Fenomena ini, lanjutnya, menggambarkan gejala currency substitution, yaitu penggunaan mata uang asing dalam berbagai transaksi ekonomi akibat menurunnya kepercayaan terhadap mata uang domestik.
“Currency substitution membuat suatu negara kehilangan identitas nasionalnya dan bahkan membuat kebijakan moneternya menjadi tidak efektif. Bank sentral tidak dapat mempengaruhi jumlah uang beredar karena sebagian besar transaksi menggunakan mata uang asing,” tuturnya.
Untuk mengatasi hal tersebut, Syarkawi menilai redenominasi dapat menjadi langkah strategis guna mengembalikan kepercayaan publik terhadap rupiah.
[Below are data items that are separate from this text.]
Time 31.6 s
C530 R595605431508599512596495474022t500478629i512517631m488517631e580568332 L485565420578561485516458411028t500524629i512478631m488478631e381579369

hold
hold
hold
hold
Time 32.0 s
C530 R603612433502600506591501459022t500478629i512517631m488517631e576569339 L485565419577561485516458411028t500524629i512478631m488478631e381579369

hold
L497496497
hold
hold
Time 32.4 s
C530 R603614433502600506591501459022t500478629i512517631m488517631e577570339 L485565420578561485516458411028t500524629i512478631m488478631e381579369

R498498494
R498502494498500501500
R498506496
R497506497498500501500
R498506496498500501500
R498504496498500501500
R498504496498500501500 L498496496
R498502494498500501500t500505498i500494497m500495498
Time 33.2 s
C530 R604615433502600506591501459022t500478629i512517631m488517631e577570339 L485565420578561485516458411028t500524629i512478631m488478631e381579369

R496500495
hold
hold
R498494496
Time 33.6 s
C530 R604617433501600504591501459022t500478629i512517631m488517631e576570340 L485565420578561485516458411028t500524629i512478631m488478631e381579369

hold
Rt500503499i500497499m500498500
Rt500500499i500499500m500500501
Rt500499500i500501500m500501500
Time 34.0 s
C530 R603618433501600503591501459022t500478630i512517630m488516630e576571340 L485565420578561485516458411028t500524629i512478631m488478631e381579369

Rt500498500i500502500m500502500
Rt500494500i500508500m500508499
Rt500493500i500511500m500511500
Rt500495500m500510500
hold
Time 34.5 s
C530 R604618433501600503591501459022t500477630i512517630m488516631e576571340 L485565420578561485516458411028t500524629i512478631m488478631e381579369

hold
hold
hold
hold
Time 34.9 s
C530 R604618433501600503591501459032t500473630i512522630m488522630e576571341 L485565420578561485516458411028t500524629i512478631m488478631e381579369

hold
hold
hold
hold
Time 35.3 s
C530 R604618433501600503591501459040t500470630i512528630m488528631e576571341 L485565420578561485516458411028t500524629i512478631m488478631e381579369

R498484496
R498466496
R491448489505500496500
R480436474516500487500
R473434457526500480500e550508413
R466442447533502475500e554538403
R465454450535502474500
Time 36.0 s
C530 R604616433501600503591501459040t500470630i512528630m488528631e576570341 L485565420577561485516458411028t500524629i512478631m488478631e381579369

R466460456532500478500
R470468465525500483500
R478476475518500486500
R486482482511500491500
Ia mencontohkan pengalaman Turkiye yang pada 2005 melakukan redenominasi besar-besaran dengan menghilangkan enam angka nol dari mata uang lamanya tanpa menurunkan daya beli masyarakat.
“Proses yang sama dapat dilakukan oleh Bank Indonesia dengan menghilangkan tiga angka nol dalam mata uang rupiah. Misalnya, Rp1.000 lama menjadi Rp1 baru tanpa mengubah daya belinya,” ujarnya.
Lebih lanjut ia menegaskan, redenominasi tidak akan memengaruhi nilai tukar atau daya beli masyarakat, melainkan hanya menyederhanakan nilai nominal agar lebih efisien dan mudah digunakan.